Requirements for retrieving traffic and engagement data

To illustrate how we use pre-calculated data, let’s walk through a classic use case for website traffic and engagement over time that we show on our platform’s UI.

Similarweb Traffic and Engagement report UI with controls to select a site, date range, and geographic scope, and a graph of visits and unique users over time

Figure 1: In the Similarweb Traffic and Engagement report, users can select the site to analyze (1), choose a date range (2), and set the geographic scope such as worldwide or a specific country (3). After making these selections, the graph displays key metrics like visits and unique users over the chosen time range.

We store visit statistics for a website, say, example.com, captured with details such as site name, date, country (ISO code), and number of visits.

Site	Country (ISO)	Date	Visits	TimeOnSite	BounceRate	…
example.com	840	2026-01-22	7	15.2	7
example.com	840	2026-01-23	11	11.7	1
example.com	840	2026-01-24	3	20.3	4
example.com	840	2026-01-25	12	13.2	5
example.com	840	2026-01-26	9	19.1	7

Our access patterns might involve retrieving all visit data for example.com over a specific date range across all countries or querying the visit data for a specific country, such as the U.S. (840). In this scenario, by pre-computing and storing visit counts for each combination of date, country, and site during the ETL process, we can achieve rapid response times for these common access patterns while minimizing computational overhead at query time.

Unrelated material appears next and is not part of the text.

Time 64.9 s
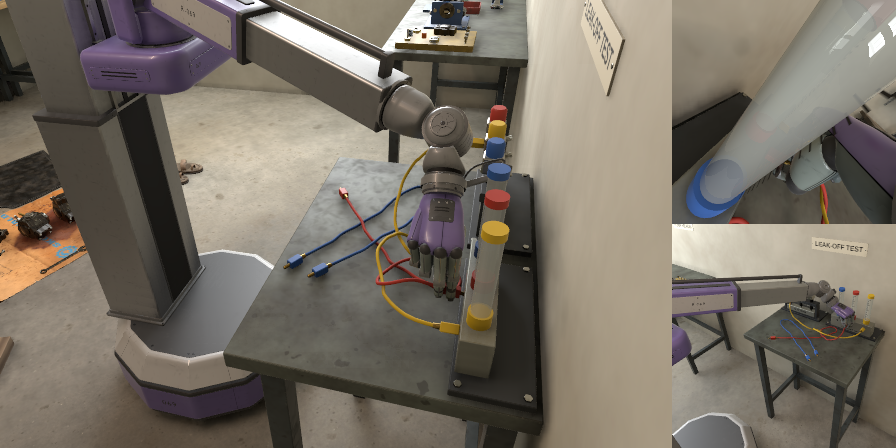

These pre-computed metrics look simple, but at Similarweb’s scale the underlying write load and query diversity pushed our existing HBase cluster to its limits. In our case, instead of being continuously written, the data is ingested in large batches at scheduled intervals, such as daily, weekly, or monthly, using Spark jobs.

Massive scale and flexible access

At Similarweb, our traffic and engagement datasets are massive, totaling over 255 terabytes (TB). Unlike transactional applications that trickle data in continuously, our analytics pipeline breathes in huge bursts. We ingest approximately 7 billion records per table in tight, scheduled batches that must finish within a couple of hours to keep our data fresh.

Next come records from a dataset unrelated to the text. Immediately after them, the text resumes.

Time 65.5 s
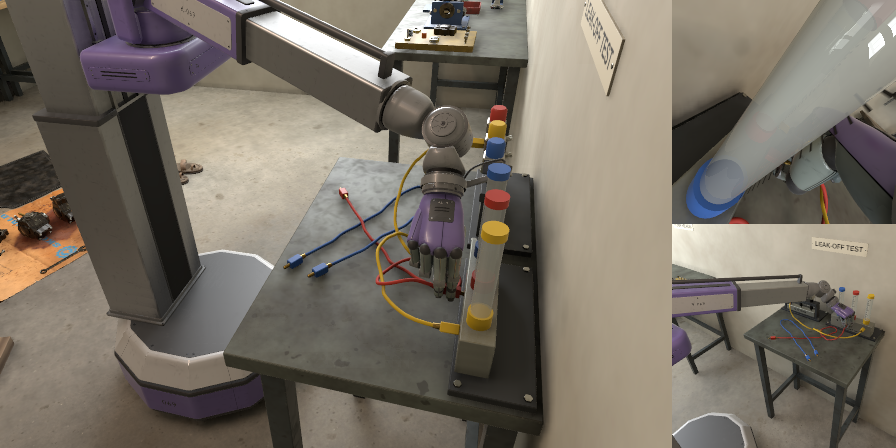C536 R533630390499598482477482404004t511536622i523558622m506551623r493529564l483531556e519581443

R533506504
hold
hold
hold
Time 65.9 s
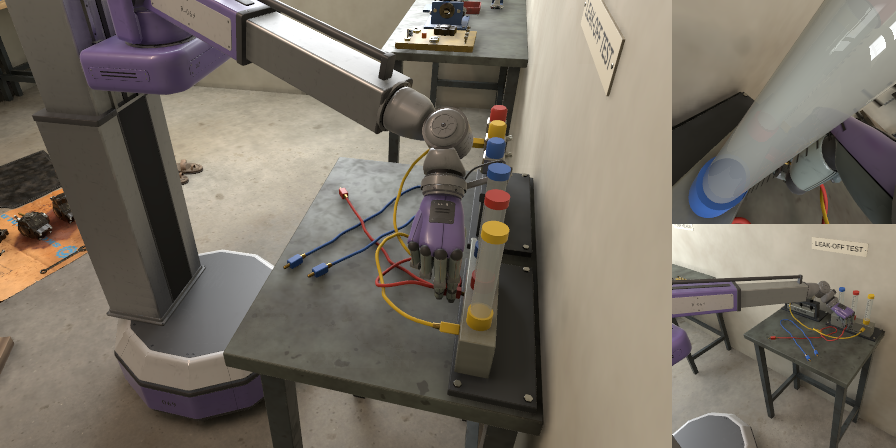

However, writing the data is only half the battle. After it’s stored, this data must be instantly available for diverse and complex read patterns. Our users perform more than simple key lookups. They slice and dice data across dimensions to benchmark competitors and analyze trends.

The following figure shows our high-level data flow before the migration.

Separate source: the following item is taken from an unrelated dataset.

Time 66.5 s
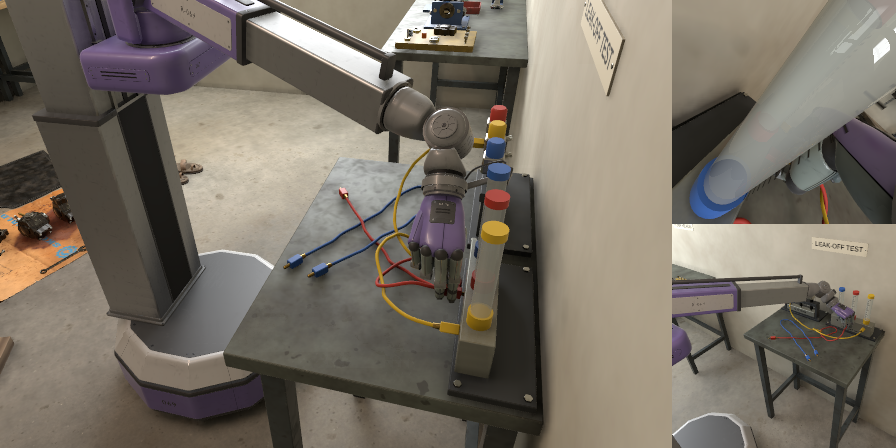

Pre-migration data flow: raw events land in the data lake, Spark ETL computes daily aggregates, bulk writes store results in HBase, and the .NET backend serves metrics to the Traffic and Engagement UI

Figure 2 (Before Migration): Raw events land in the data lake, Spark ETL computes daily aggregates, and bulk writes store the results in HBase. The .NET backend reads site and country metrics by key (plus date) and serves them to the Traffic and Engagement UI. All arrows represent data flow.

Beyond simple key-value lookups

We needed a database solution capable of handling massive write spikes while serving single-digit millisecond reads for specific filtering patterns. Specifically, we needed to support these four access patterns for any given site:

Site-level aggregation: Retrieving all traffic for a site.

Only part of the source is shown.